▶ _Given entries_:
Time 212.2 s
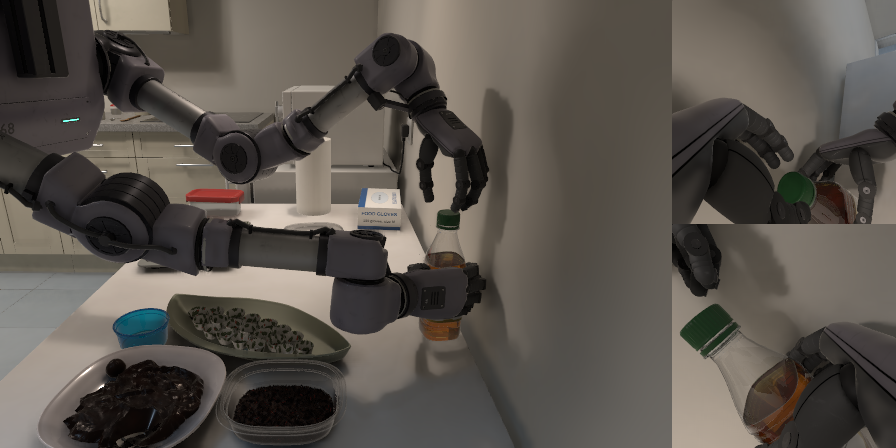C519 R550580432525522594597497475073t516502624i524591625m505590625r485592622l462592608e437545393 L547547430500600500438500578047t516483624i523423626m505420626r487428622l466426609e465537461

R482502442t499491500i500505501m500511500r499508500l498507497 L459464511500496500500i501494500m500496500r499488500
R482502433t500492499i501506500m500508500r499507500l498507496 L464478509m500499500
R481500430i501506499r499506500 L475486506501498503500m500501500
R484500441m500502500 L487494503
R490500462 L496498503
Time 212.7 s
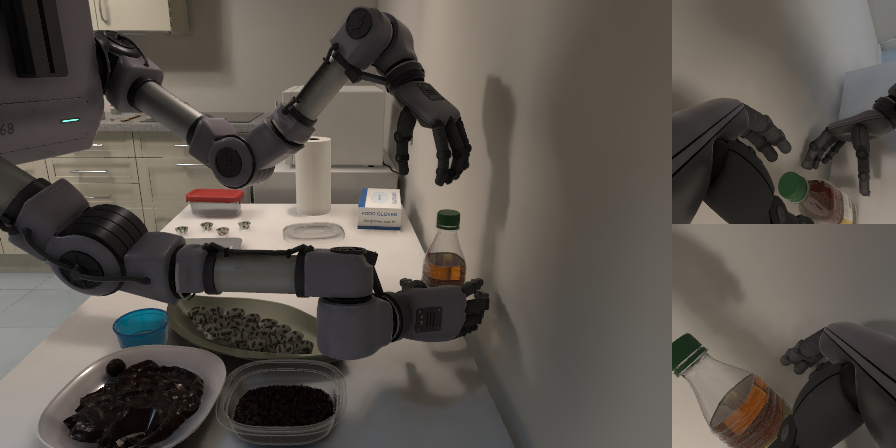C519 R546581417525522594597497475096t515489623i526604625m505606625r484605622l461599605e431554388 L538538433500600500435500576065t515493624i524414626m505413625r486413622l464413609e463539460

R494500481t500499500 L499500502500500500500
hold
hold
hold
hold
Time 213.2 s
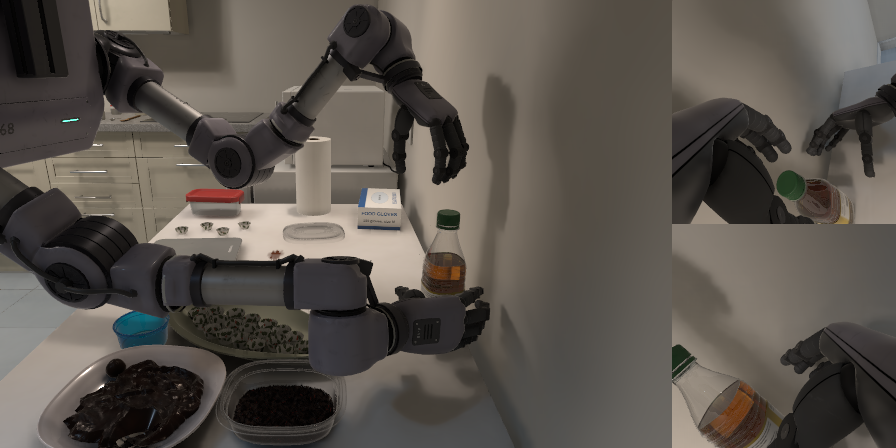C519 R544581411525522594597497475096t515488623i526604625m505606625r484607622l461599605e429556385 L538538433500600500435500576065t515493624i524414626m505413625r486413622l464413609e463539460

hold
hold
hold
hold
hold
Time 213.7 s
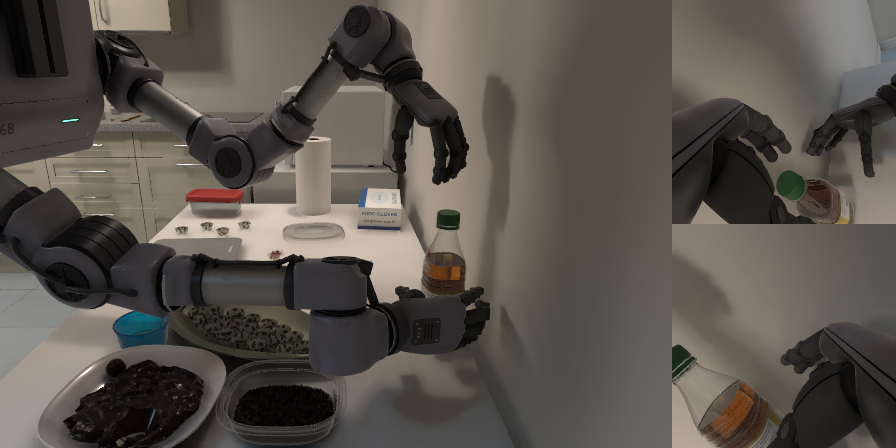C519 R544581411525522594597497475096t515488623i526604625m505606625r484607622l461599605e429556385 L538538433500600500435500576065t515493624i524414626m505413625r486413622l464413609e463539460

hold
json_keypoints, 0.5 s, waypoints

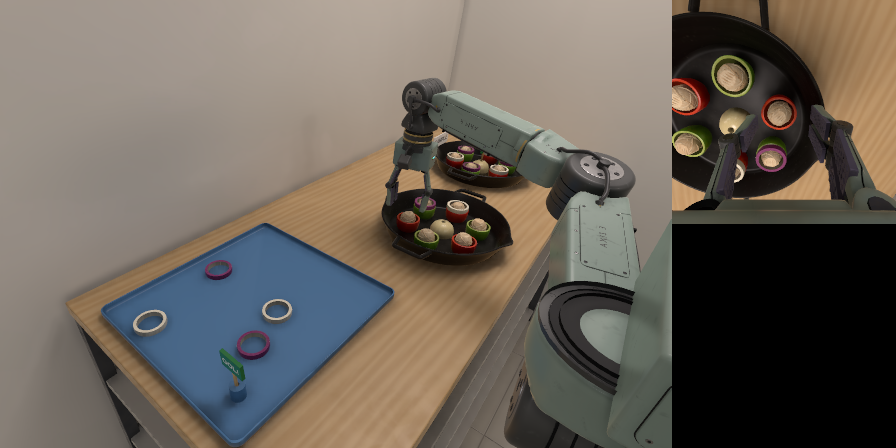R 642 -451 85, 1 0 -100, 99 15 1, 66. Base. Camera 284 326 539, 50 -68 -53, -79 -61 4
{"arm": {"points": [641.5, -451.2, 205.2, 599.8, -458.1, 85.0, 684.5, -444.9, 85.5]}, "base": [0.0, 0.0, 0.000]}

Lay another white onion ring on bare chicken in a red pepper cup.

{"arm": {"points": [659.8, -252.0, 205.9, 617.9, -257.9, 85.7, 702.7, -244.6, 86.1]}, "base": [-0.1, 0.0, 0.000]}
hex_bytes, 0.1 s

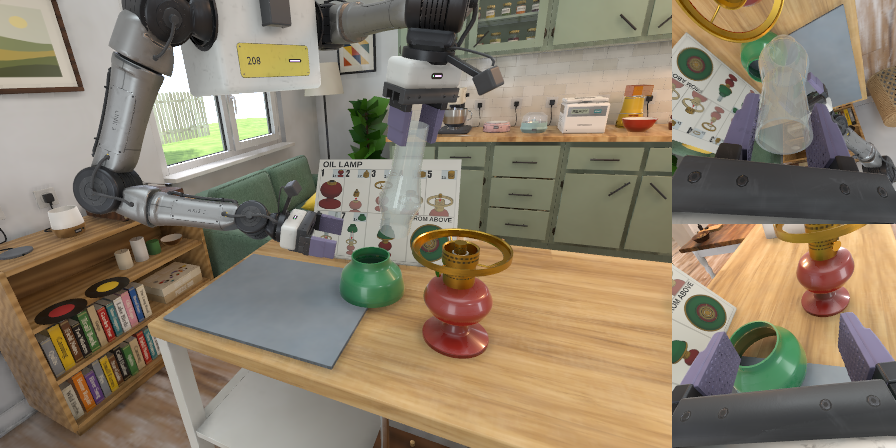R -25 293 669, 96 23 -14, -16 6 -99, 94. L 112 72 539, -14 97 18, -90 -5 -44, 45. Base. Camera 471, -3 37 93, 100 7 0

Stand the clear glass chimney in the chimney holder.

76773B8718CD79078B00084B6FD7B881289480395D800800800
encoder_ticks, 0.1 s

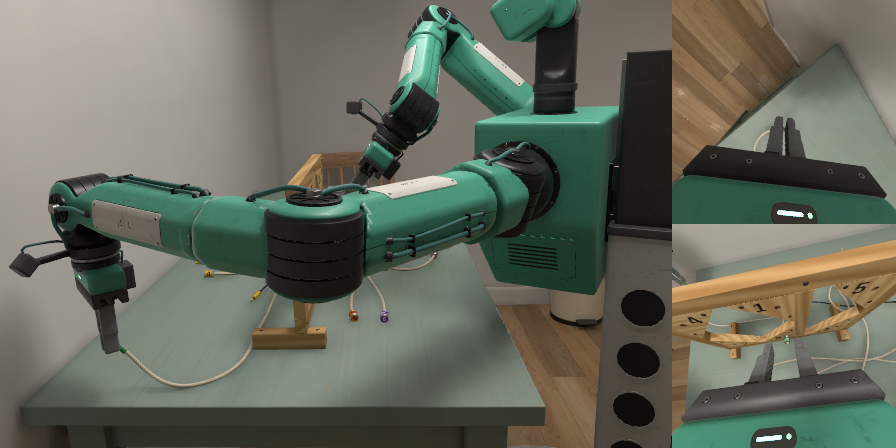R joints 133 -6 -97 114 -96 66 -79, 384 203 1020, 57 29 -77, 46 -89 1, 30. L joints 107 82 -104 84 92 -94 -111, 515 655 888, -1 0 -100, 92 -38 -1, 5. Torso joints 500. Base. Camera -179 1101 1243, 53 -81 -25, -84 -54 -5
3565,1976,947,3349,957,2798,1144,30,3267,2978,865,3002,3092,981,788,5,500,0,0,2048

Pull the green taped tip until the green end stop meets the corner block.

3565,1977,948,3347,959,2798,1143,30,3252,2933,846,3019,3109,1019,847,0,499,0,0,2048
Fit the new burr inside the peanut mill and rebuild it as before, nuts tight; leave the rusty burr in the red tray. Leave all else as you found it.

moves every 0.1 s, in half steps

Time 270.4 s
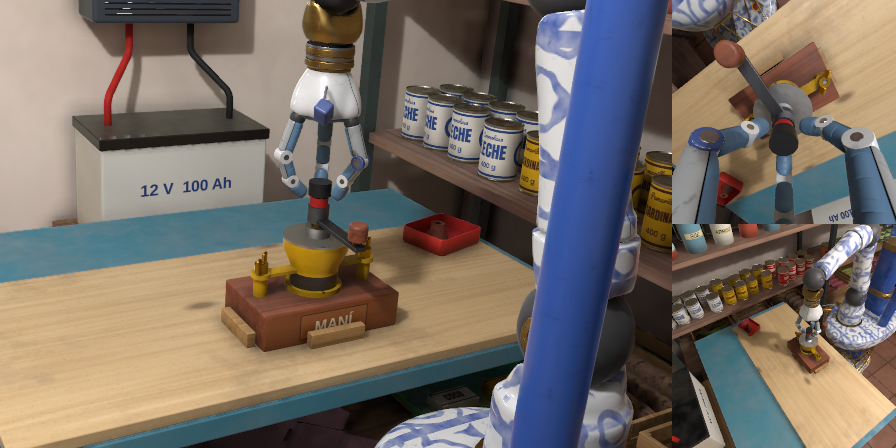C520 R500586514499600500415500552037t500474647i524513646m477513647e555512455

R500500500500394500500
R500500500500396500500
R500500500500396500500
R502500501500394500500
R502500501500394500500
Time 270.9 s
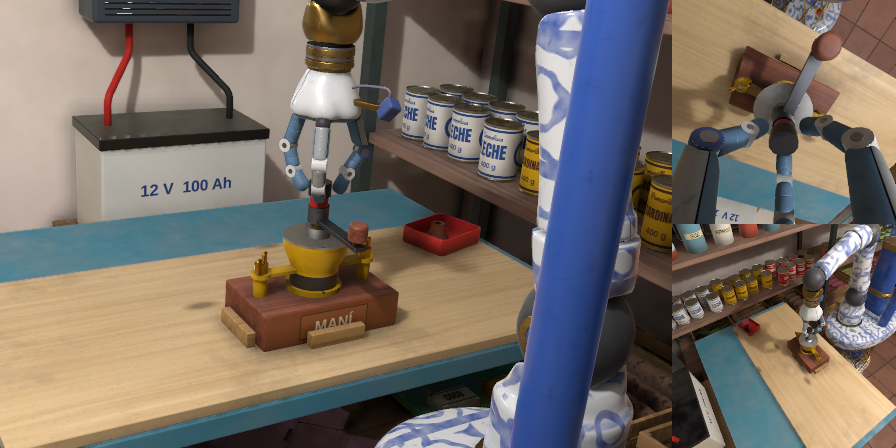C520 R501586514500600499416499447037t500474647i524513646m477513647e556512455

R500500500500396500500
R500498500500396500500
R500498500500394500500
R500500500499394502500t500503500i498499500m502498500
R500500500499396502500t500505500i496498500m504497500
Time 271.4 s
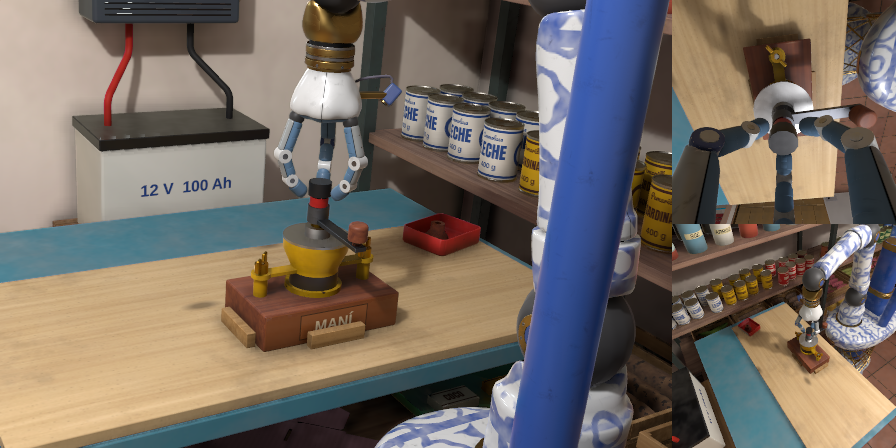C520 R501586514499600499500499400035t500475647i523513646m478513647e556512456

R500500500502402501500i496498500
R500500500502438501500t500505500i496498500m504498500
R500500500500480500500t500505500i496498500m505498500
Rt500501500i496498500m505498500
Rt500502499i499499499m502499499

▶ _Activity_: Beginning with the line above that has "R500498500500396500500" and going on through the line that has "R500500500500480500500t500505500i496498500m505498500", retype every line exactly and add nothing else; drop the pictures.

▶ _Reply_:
R500498500500396500500
R500498500500394500500
R500500500499394502500t500503500i498499500m502498500
R500500500499396502500t500505500i496498500m504497500
Time 271.4 s
C520 R501586514499600499500499400035t500475647i523513646m478513647e556512456

R500500500502402501500i496498500
R500500500502438501500t500505500i496498500m504498500
R500500500500480500500t500505500i496498500m505498500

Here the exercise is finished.